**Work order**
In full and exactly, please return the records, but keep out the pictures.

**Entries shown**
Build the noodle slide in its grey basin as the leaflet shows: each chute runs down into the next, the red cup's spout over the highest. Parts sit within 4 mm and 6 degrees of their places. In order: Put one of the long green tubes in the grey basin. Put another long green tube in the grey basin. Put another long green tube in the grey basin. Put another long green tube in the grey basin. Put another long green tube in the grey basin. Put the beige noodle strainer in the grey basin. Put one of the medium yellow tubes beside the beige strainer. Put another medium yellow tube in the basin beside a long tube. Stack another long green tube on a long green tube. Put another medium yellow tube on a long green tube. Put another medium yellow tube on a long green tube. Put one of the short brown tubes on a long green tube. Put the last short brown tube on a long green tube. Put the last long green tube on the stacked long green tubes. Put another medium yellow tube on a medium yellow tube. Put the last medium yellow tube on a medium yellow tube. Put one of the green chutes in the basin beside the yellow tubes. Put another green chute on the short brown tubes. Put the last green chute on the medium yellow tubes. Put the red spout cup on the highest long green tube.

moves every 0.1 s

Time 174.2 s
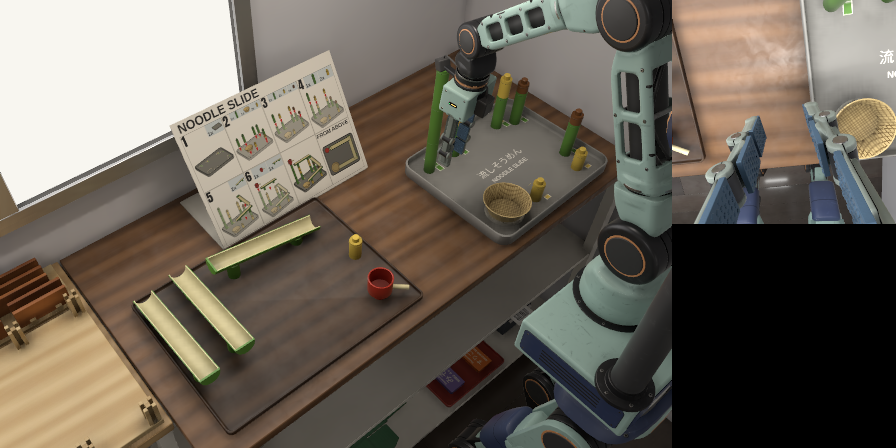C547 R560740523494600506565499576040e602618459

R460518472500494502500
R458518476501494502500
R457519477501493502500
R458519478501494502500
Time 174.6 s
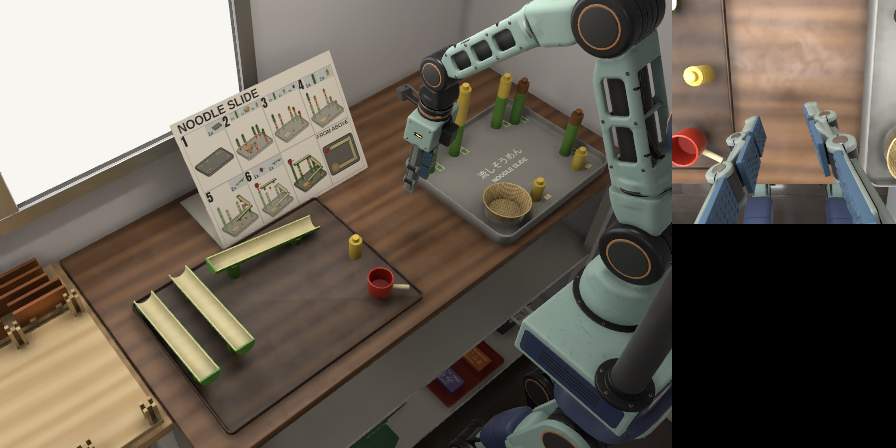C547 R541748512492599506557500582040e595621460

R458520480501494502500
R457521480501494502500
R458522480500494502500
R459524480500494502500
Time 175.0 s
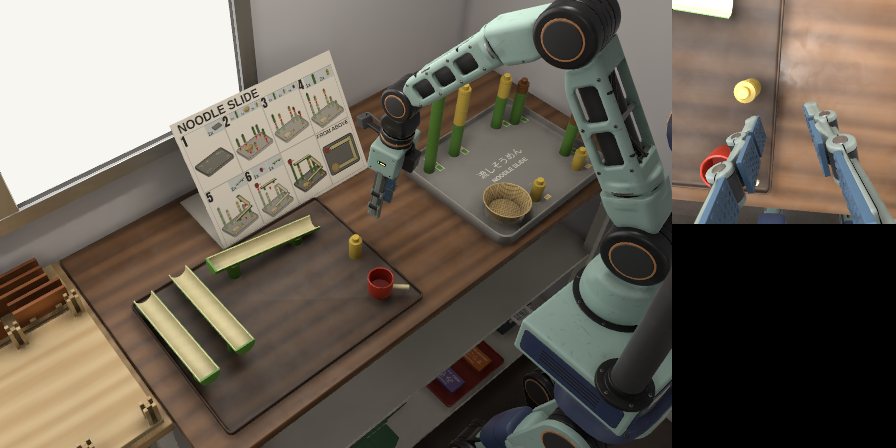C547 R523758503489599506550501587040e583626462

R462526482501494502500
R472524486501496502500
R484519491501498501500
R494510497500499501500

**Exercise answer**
Build the noodle slide in its grey basin as the leaflet shows: each chute runs down into the next, the red cup's spout over the highest. Parts sit within 4 mm and 6 degrees of their places. In order: Put one of the long green tubes in the grey basin. Put another long green tube in the grey basin. Put another long green tube in the grey basin. Put another long green tube in the grey basin. Put another long green tube in the grey basin. Put the beige noodle strainer in the grey basin. Put one of the medium yellow tubes beside the beige strainer. Put another medium yellow tube in the basin beside a long tube. Stack another long green tube on a long green tube. Put another medium yellow tube on a long green tube. Put another medium yellow tube on a long green tube. Put one of the short brown tubes on a long green tube. Put the last short brown tube on a long green tube. Put the last long green tube on the stacked long green tubes. Put another medium yellow tube on a medium yellow tube. Put the last medium yellow tube on a medium yellow tube. Put one of the green chutes in the basin beside the yellow tubes. Put another green chute on the short brown tubes. Put the last green chute on the medium yellow tubes. Put the red spout cup on the highest long green tube.

moves every 0.1 s

Time 174.2 s
C547 R560740523494600506565499576040e602618459

R460518472500494502500
R458518476501494502500
R457519477501493502500
R458519478501494502500
Time 174.6 s
C547 R541748512492599506557500582040e595621460

R458520480501494502500
R457521480501494502500
R458522480500494502500
R459524480500494502500
Time 175.0 s
C547 R523758503489599506550501587040e583626462

R462526482501494502500
R472524486501496502500
R484519491501498501500
R494510497500499501500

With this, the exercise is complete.